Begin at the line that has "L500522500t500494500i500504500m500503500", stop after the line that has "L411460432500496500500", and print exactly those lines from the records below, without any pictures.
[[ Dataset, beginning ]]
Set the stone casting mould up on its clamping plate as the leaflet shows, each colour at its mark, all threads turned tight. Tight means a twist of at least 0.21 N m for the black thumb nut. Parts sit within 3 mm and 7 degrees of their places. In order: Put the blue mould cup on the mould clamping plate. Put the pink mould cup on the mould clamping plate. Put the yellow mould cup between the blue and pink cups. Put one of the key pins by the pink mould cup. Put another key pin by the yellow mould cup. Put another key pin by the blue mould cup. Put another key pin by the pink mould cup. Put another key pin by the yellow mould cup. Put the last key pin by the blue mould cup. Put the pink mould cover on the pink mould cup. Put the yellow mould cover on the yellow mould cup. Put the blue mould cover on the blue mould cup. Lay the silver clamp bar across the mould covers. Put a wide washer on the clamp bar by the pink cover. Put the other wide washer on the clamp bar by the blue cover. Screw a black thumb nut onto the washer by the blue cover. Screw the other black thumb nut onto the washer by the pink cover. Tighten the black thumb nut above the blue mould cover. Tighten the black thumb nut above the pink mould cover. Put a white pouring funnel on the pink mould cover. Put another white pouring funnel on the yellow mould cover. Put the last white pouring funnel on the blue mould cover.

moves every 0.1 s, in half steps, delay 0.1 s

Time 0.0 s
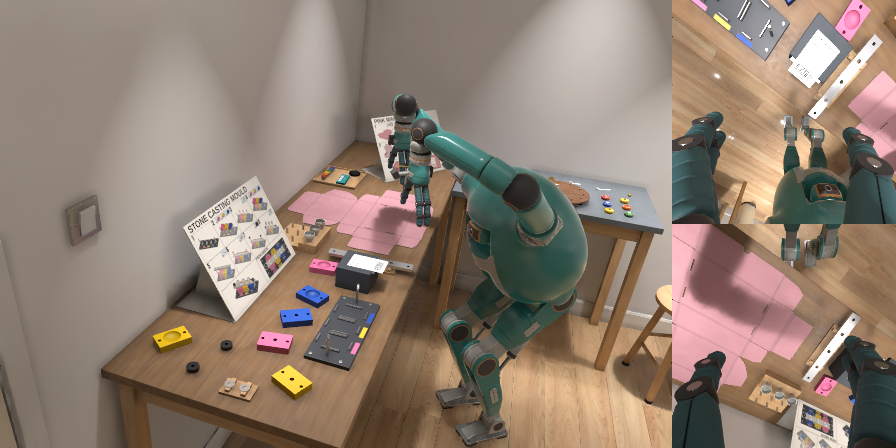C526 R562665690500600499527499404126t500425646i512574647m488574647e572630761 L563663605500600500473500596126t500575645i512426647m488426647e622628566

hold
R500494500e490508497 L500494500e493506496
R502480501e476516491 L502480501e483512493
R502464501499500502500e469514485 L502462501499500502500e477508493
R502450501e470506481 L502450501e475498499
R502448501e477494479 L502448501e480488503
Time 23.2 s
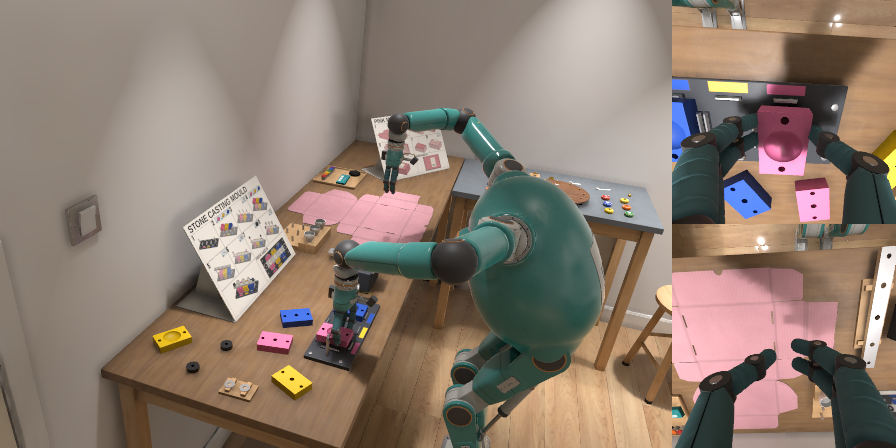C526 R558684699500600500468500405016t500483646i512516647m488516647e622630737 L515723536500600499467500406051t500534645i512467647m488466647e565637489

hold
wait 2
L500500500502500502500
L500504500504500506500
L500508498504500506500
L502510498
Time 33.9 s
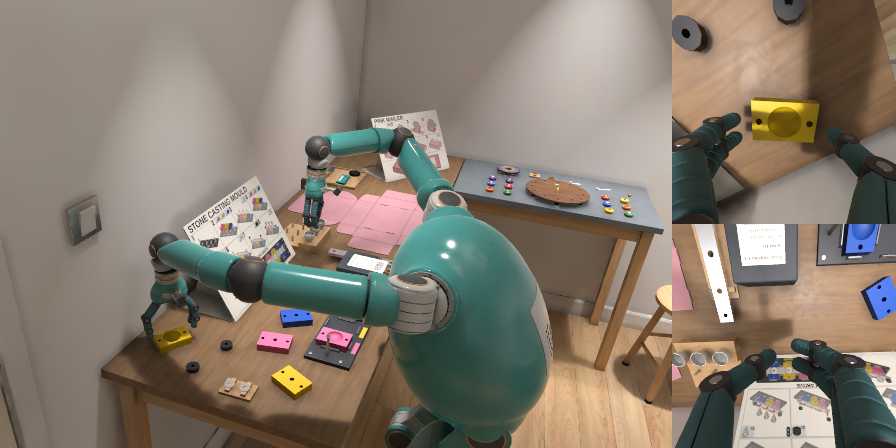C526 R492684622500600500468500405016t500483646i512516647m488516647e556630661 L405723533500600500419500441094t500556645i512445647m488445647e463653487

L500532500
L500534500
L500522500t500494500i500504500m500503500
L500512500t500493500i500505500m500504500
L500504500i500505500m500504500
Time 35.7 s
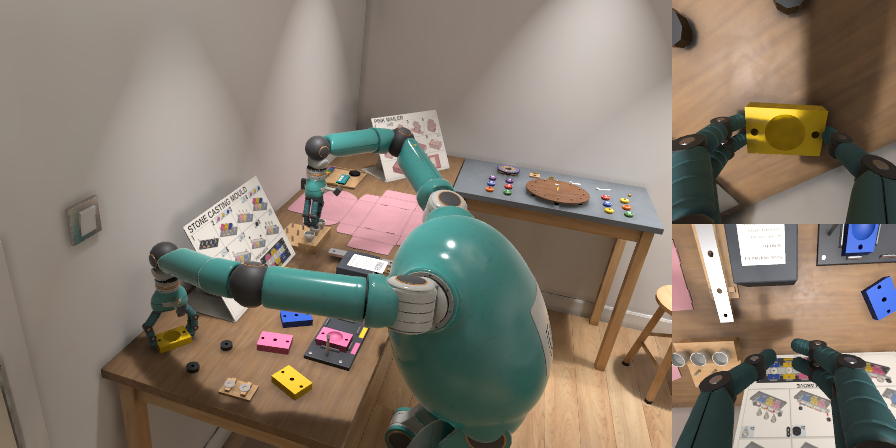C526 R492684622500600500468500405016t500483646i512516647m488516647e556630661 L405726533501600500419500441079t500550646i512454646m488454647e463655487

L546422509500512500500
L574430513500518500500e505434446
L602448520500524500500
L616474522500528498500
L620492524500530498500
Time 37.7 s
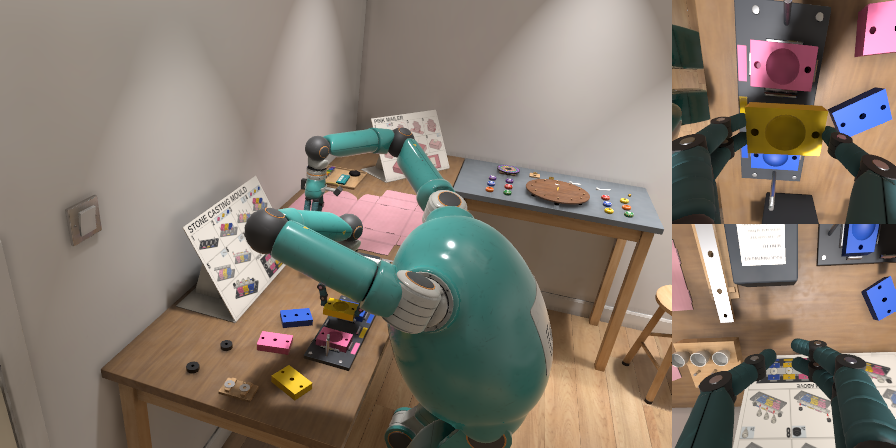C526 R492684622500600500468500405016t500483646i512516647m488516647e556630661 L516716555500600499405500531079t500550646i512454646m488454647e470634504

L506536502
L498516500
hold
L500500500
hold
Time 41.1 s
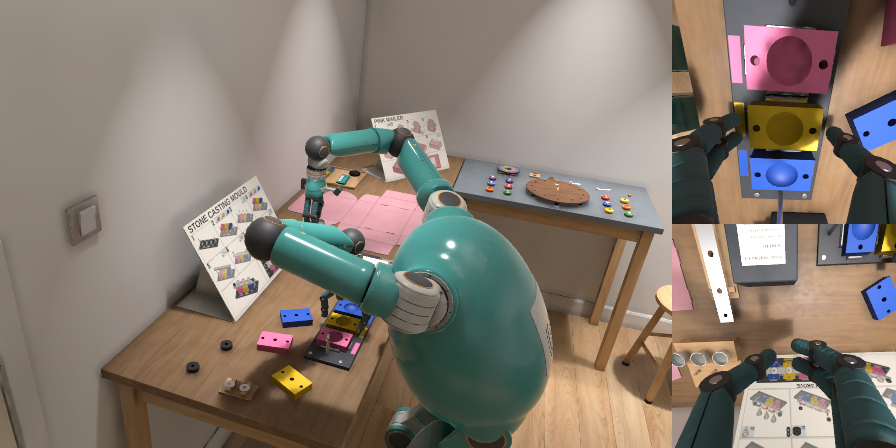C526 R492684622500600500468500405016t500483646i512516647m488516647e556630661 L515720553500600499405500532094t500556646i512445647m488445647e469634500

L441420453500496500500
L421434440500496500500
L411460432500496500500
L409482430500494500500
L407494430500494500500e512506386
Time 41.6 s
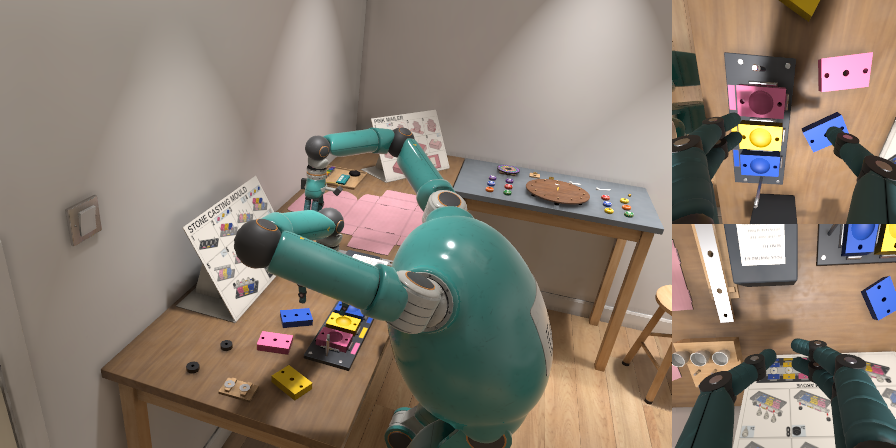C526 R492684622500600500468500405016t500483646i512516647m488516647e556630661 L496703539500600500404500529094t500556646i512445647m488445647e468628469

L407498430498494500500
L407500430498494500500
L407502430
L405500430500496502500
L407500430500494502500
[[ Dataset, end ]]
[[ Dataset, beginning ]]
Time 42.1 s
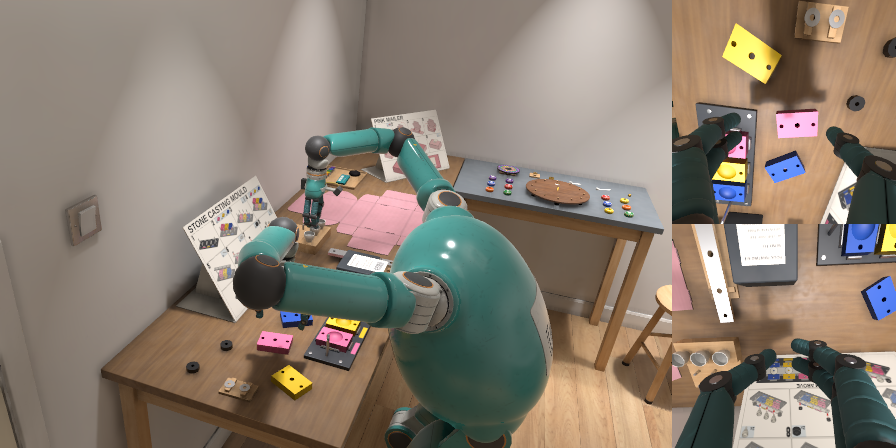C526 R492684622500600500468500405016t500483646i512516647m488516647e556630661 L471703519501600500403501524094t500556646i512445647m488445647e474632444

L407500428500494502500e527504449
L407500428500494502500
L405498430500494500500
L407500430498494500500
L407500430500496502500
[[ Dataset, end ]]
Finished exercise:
L500522500t500494500i500504500m500503500
L500512500t500493500i500505500m500504500
L500504500i500505500m500504500
Time 35.7 s
C526 R492684622500600500468500405016t500483646i512516647m488516647e556630661 L405726533501600500419500441079t500550646i512454646m488454647e463655487

L546422509500512500500
L574430513500518500500e505434446
L602448520500524500500
L616474522500528498500
L620492524500530498500
Time 37.7 s
C526 R492684622500600500468500405016t500483646i512516647m488516647e556630661 L516716555500600499405500531079t500550646i512454646m488454647e470634504

L506536502
L498516500
hold
L500500500
hold
Time 41.1 s
C526 R492684622500600500468500405016t500483646i512516647m488516647e556630661 L515720553500600499405500532094t500556646i512445647m488445647e469634500

L441420453500496500500
L421434440500496500500
L411460432500496500500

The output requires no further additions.